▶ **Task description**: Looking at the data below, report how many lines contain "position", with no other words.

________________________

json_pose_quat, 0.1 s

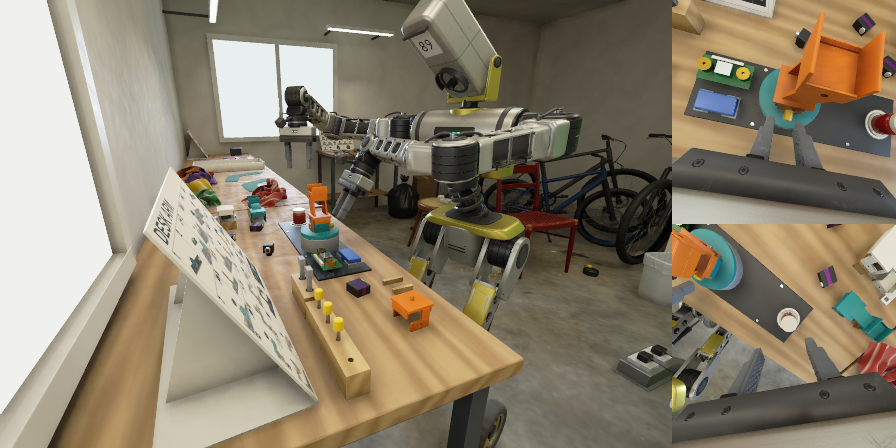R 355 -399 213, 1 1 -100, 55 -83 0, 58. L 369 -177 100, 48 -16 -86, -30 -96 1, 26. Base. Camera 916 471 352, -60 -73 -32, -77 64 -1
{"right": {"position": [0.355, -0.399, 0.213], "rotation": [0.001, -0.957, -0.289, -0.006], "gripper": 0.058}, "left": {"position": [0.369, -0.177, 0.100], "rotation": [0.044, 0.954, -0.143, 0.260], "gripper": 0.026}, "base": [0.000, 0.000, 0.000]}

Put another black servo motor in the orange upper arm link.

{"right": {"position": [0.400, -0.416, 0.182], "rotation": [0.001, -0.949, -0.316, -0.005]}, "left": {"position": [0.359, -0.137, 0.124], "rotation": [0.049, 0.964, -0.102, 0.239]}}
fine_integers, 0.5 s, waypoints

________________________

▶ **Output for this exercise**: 2